Yaz dönemindeki azalmanın aldatıcı olmaması gerektiğini belirten Buğdacı, ikinci dalga olmaması ve vakalarda dip noktanın yakalanması için herkesin elinden geleni mutlaka yapması gerektiğini kaydetti.
Prof. Dr. Buğdacı, Tayland'ın virüste ikinci dalgayı yaşadığını anımsatarak, bu ülkedeki ikinci dalgaya yurt dışına giden yerli turistlerin neden olduğunu ifade etti.
"Yaz ve kış belirtileri arasında belirgin bir farklılık söz konusu değil"
Prof. Dr. Mehmet Sait Buğdacı, Kovid-19'un yaz ve kış belirtileri arasında belirgin bir fark olmadığını ifade ederek, şöyle konuştu:
"Belirtilerde belirgin bir farklılık söz konusu değil. Yine ateş ön planda. Ülkemizde ateş daha erken ortaya çıkıyor. İshal ateşten sonra ortaya çıkan bir belirti ama son zamanlarda bazı hastalarda başlangıç başvuru nedeni olmak suretiyle ilk planda ortaya çıkmaya başladı.
Ana belirtilerde bir değişiklik yok. Yine koku alma duygusunda kayıplar, hastalarda şişlikler meydana gelebiliyor.
Hastalarda kusma ön planda olan bir bulgu değil. İshal ve kusma birlikteliğinde başka nedenleri de masaya yatırmak lazım. İlk planda koronayı düşünmek doğru bir yaklaşım olmasa gerek, özellikle yaz dönemlerinde.
İshalin ana bulgu olmadığının da altını çizmek lazım.
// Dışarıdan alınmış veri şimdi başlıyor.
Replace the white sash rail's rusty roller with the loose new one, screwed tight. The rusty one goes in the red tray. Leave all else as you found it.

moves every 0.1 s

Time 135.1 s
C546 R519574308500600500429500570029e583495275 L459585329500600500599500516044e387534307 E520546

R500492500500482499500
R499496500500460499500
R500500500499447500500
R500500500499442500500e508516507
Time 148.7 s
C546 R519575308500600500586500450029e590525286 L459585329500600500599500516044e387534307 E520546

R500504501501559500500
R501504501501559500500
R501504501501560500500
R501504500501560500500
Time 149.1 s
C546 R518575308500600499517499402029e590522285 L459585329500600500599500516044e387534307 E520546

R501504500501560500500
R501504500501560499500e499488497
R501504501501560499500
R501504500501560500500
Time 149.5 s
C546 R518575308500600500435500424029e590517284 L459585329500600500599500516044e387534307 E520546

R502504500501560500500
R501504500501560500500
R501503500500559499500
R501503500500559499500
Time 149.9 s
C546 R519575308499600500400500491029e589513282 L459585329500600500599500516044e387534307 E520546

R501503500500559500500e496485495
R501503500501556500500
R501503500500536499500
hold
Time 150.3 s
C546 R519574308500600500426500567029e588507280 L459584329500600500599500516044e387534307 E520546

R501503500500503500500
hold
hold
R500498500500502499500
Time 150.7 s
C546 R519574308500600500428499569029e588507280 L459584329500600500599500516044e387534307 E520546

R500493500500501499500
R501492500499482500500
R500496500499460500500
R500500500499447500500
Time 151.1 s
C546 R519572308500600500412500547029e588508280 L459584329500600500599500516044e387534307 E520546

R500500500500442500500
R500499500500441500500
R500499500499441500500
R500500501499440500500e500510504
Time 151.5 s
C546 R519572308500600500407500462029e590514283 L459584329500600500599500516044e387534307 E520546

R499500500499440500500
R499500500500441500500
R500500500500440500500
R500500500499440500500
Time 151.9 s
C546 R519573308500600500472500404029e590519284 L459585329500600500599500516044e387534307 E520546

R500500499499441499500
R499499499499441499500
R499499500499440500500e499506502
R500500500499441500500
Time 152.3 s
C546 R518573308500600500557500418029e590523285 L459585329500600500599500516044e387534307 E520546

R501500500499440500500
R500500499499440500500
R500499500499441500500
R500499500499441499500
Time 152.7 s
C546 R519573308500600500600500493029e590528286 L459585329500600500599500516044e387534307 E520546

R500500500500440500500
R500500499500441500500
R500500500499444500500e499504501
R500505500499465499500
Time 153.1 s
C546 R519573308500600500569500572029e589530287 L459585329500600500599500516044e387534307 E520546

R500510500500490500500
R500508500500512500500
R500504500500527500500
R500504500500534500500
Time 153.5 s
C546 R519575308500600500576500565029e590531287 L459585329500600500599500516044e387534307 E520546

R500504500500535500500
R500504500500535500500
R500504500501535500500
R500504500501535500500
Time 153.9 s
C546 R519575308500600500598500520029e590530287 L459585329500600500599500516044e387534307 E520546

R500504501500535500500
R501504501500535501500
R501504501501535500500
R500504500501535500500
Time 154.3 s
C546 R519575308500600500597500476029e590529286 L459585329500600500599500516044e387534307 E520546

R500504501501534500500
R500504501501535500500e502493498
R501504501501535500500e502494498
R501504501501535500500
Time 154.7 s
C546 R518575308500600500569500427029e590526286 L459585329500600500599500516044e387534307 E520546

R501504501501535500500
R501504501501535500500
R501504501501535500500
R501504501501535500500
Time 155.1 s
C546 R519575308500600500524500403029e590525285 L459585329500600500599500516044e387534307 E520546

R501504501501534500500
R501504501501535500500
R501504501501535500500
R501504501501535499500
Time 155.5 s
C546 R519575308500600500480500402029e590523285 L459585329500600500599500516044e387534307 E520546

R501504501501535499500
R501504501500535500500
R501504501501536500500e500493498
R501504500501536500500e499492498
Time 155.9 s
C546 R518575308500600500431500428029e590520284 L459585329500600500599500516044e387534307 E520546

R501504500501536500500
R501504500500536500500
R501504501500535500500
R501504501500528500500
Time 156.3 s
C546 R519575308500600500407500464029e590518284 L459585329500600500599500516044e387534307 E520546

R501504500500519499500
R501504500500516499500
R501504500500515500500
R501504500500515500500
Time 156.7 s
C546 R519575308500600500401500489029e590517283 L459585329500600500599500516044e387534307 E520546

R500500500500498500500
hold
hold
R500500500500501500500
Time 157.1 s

Genel olarak halsizlik, yorgunluk, kas güçsüzlüğü, bel ağrıları, bazı hastalarda bayılmalar, gözde bulanıklıklar merkezi sinir sistemi gibi belirtiler olabilir."
Temizlik, maske ve sosyal mesafenin önemine de vurgu yapan Buğdacı, okulların sonbaharda açılmasıyla birlikte koronavirüste ikinci dalganın yaşanmaması için bu tedbirlere azami şekilde uyulması gerektiğini dile getirdi.
Koronavirüsü atlatanlar yeniden yakalanabilir
Koronavirüsü atlatanların hastalığa tekrar yakalanabileceği tartışmalarına da değinen Buğdacı, şunları kaydetti:
"Bir daha yakalanır mıyız? Aslında evet, yakalanabiliriz. Aşılanmış kişiler de yeniden yakalanabilir. Bu yakanlanma dönemini daha hafif atlatacaklarını söyleyebiliriz. Ancak bu antikorlar hiç koruyucu olmayabilir mi? Önemli bir tartışma konusu.
Buna benzer bir senaryoyu hepatit virüsünde yaşadık. Hepatit virüsünde antikorların olmadığı hastalar karşımıza çıkmıştı. Ve hasta yeniden tekrar virüsle karşılaştığında antikorların yeniden ortaya çıktığını gördük.
Bu anlamda antikorların yokluğu demek etkisizliği anlamına gelmiyor. Antikorlar düşse de hafıza hücreler ömür boyu faaldir çünkü."
"Aşı çıkarsa başarılı olma ihtimali çok yüksek"
Virüsle mücadelede aşının önemine değinen Buğdacı, şöyle devam etti:
"Aşı olmasaydı çiçek hastalığı dünyada yok edilemezdi. Elbette bir takım riskler var. Her ilacın bir takım yan etkileri var ve bunlar kabul edilebilir yan etkilerdir. Bunlar aşı için de geçerli. Kar-zarar dengesinde yararının çok fazla olduğu ortada.
Alüminyumdan kaynaklı demans riski yok denecek kadar az. Bu kaygının yanlış olduğunu düşünüyorum. Aşıyla dünyada bir çok hastalığı önledik. Çocuk ölüm oranları düştü. Aşı konusunun medyada sürekli işlenmesi duyarsızlığa neden oluyor.
Hatta hiç aşı çıkmayacak algısına neden oluyor. Aşı her virüste başarılı da olamıyor. Mesala HIV, Hepatit C gibi. Virüsün genetik yapısının çok değişmediğinin altını çizeyim. Diğer influenza virüsleri gibi değil. Ancak eğer aşı çıkarsa başarılı olma ihtimali çok yüksek."